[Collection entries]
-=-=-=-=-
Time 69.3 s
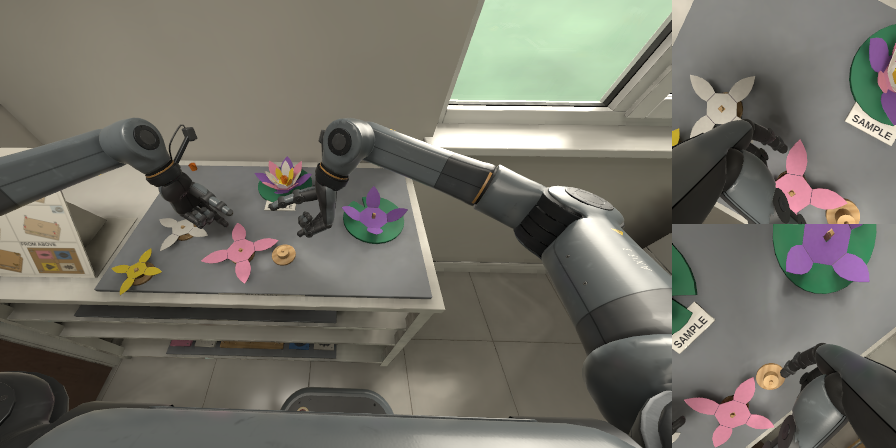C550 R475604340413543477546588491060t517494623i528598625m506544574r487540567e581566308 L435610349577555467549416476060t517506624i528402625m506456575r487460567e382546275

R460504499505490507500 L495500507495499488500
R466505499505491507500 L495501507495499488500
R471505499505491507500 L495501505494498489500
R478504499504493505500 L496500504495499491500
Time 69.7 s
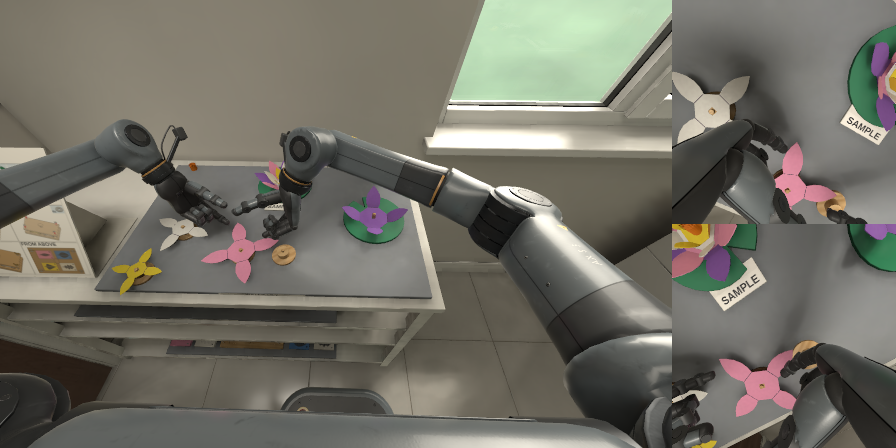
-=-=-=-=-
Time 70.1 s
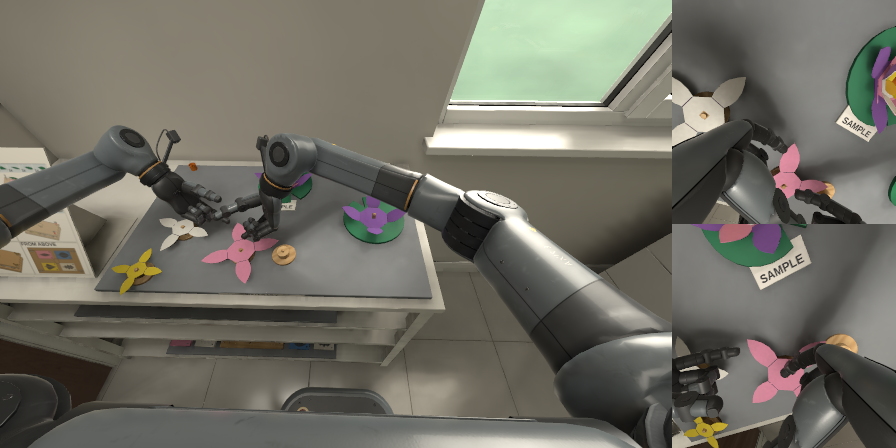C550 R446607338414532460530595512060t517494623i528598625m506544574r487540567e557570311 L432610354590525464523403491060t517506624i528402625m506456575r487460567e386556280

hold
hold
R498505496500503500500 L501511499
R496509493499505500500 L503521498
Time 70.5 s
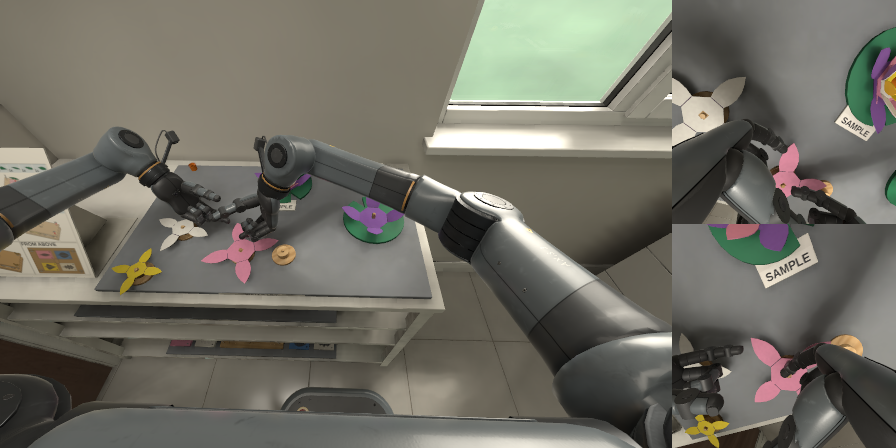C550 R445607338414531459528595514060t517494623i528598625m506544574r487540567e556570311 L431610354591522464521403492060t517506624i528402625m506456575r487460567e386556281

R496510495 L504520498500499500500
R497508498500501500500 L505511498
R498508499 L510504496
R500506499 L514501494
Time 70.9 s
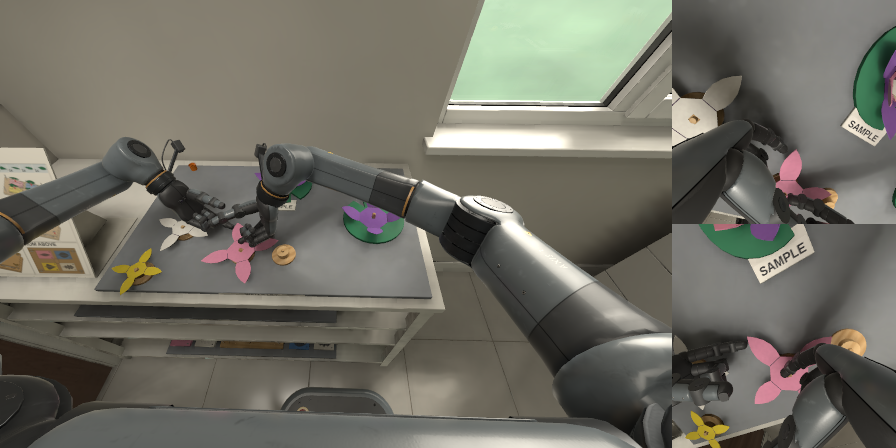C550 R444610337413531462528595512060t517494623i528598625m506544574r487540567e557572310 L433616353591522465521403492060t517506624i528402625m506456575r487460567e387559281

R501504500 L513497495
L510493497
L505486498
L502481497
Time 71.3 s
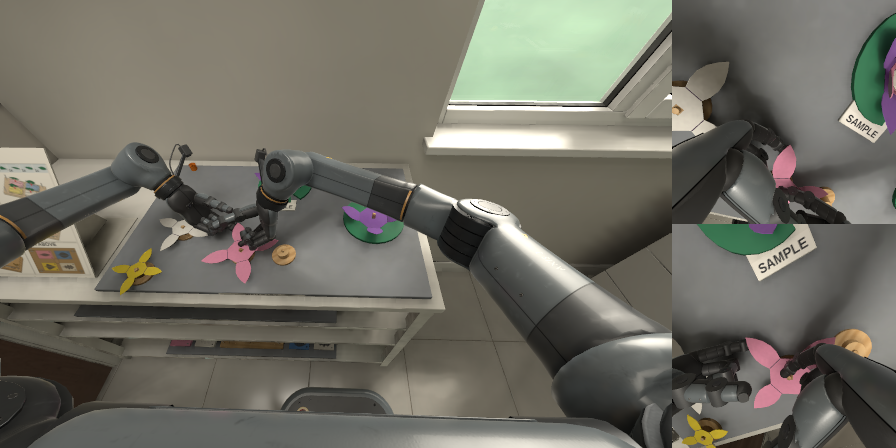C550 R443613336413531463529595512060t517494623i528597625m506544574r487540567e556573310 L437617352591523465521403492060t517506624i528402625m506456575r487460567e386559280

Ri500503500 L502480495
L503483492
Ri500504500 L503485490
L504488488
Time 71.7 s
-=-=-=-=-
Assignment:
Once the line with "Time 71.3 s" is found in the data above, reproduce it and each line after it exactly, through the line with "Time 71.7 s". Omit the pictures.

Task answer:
Time 71.3 s
C550 R443613336413531463529595512060t517494623i528597625m506544574r487540567e556573310 L437617352591523465521403492060t517506624i528402625m506456575r487460567e386559280

Ri500503500 L502480495
L503483492
Ri500504500 L503485490
L504488488
Time 71.7 s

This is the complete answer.